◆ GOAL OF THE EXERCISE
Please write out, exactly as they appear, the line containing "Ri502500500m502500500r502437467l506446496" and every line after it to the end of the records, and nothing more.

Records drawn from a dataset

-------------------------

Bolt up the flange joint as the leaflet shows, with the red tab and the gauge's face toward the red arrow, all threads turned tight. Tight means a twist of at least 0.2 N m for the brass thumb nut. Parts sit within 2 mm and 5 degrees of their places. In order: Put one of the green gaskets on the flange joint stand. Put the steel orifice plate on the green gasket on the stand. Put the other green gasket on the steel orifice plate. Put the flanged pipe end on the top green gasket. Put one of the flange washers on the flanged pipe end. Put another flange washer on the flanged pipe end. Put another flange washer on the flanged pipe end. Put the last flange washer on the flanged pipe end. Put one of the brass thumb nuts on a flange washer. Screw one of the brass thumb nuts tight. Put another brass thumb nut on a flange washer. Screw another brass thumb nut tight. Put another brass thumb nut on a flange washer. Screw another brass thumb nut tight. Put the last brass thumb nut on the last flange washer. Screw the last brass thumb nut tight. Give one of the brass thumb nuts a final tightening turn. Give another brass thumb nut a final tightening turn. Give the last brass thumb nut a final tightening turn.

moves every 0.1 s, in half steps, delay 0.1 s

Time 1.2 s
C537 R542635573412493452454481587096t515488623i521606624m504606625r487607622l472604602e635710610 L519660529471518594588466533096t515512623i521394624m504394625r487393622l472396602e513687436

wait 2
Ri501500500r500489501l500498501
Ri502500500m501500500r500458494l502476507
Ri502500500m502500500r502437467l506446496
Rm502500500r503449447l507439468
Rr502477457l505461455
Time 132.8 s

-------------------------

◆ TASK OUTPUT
Ri502500500m502500500r502437467l506446496
Rm502500500r503449447l507439468
Rr502477457l505461455
Time 132.8 s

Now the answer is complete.